[gdb/cli] Add maint info screen

Message ID 20230417140906.25341-1-tdevries@suse.de
State Committed
Headers
Series [gdb/cli] Add maint info screen |

Commit Message

Tom de Vries April 17, 2023, 2:09 p.m. UTC
  While working on PRs tui/30337 and cli/30346 I came across various notions of
width in gdb, as reported by gdb, readline, curses and the environment
variables.

As for gdb, readline and the environment variables, the way things work
is:
- Gdb asks readline to detect screen size,
- readline sets the actual screen size in the environment variables
  COLUMNS and LINES,
- readline reports back a screen size to gdb, which may have one column
  less than the actual screen size, to deal with lack of auto-wrap.
  This becomes gdb's notion of screen size (in other words the point where
  we can expect the gdb command line to wrap),
- Gdb then explicitly sets readline's screen size, which readline itself may
  adjust to deal with lack of auto-wrap.  This becomes readlines notion
  of screen size (well, internally the unadjusted one, but it'll report back
  the adjusted one).

Add a command "maint info screen" that prints these notions, both for width
and height.

For TERM=xterm we have:
...
$ TERM=xterm gdb -ex "maint info screen"
Number of characters gdb thinks are in a line is 118.
Number of characters readline reports are in a line is 118.
Number of characters curses thinks are in a line is 118.
Number of characters environment thinks are in a line is 118 (COLUMNS).
Number of lines gdb thinks are in a page is 27.
Number of lines readline reports are in a page is 27.
Number of lines curses thinks are in a page is 27.
Number of lines environment thinks are in a page is 27 (LINES).
...

And for TERM=ansi:
...
$ TERM=ansi gdb -ex "maint info screen"
Number of characters gdb thinks are in a line is 117.
Number of characters readline reports are in a line is 116.
Number of characters curses thinks are in a line is 118.
Number of characters environment thinks are in a line is 118 (COLUMNS).
Number of lines gdb thinks are in a page is 27.
Number of lines readline reports are in a page is 27.
Number of lines curses thinks are in a page is 27.
Number of lines environment thinks are in a page is 27 (LINES).
...

[ The fact that we have "characters readline reports are in a line is 116" is
is due to gdb making readline adjust twice for the lack of auto-wrap, this is
PR cli/30346.

Likewise we can detect tui/30337 by doing a resize in TUI mode and doing
"maint info screen":
...
Number of characters characters curses thinks are in a line is 110.
Number of characters environment thinks are in a line is 111 (COLUMNS). ]

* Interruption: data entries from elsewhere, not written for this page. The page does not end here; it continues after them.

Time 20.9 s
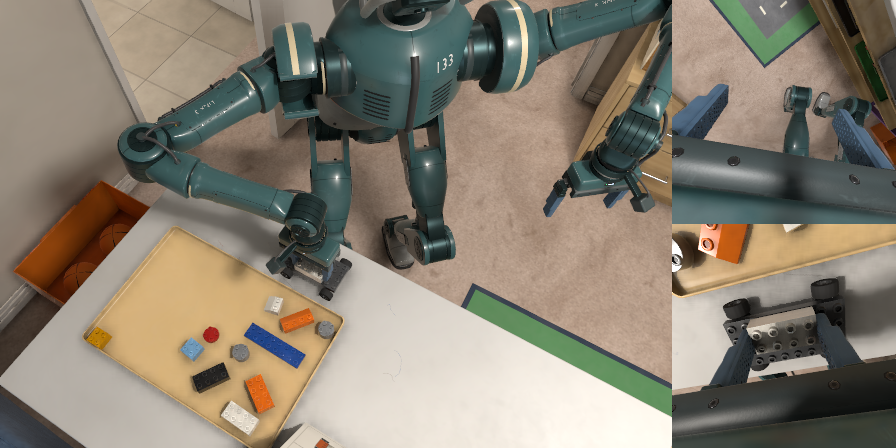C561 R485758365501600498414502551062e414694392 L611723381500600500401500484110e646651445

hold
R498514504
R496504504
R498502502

And for TERM=ansi, with width and heigth set to 0:
...
Number of characters gdb thinks are in a line is 4294967295 (unlimited).
Number of characters readline reports are in a line is 32766 (unlimited - 1).
Number of characters curses thinks are in a line is 118.
Number of characters environment thinks are in a line is 118 (COLUMNS).
Number of lines gdb thinks are in a page is 4294967295 (unlimited).
Number of lines readline reports are in a page is 32767 (unlimited).
Number of lines curses thinks are in a page is 27.
Number of lines environment thinks are in a page is 27 (LINES).
...

[ Note that when doing a resize by say maximizing or de-maximizing a terminal,
all reported values are updated, except for curses when not in TUI mode.

Maybe that means there's a bug.  If not, then maybe we should not print
the curses lines unless in TUI mode, or annotate those lines such that it's
clear that the values may be not up-to-date. ]

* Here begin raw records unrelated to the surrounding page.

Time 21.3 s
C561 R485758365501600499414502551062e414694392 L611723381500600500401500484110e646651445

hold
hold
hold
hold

I'd like to use this command in the regression test for PR cli/30346.

Tested on x86_64-linux.
---
 gdb/doc/gdb.texinfo |  7 +++++
 gdb/utils.c         | 70 +++++++++++++++++++++++++++++++++++++++++++--
 2 files changed, 75 insertions(+), 2 deletions(-)


base-commit: 55003828f4d81a3d857ccfdfe4841704004a6468
  

Comments

Eli Zaretskii April 17, 2023, 5:19 p.m. UTC | #1
> Date: Mon, 17 Apr 2023 16:09:06 +0200
> From: Tom de Vries via Gdb-patches <gdb-patches@sourceware.org>
> 
>  gdb/doc/gdb.texinfo |  7 +++++
>  gdb/utils.c         | 70 +++++++++++++++++++++++++++++++++++++++++++--
>  2 files changed, 75 insertions(+), 2 deletions(-)

Thanks for working on this.

> --- a/gdb/doc/gdb.texinfo
> +++ b/gdb/doc/gdb.texinfo
> @@ -41363,6 +41363,13 @@ This option is @samp{on} by default for supported architectures.
>  This option is useful for debugging @value{GDBN}'s use of the Pygments
>  library when @value{GDBN} is built for an architecture that supports
>  styling with the builtin disassembler
> +
> +@kindex maint info screen
> +@cindex Show screen characteristics
           ^^^^
Please avoid capital letters in index entries as much as possible.
That's because differences in letter-case can cause the index entries
be sorted in different order depending on the locale where the manual
is built, and we want to avoid this locale dependency if possible.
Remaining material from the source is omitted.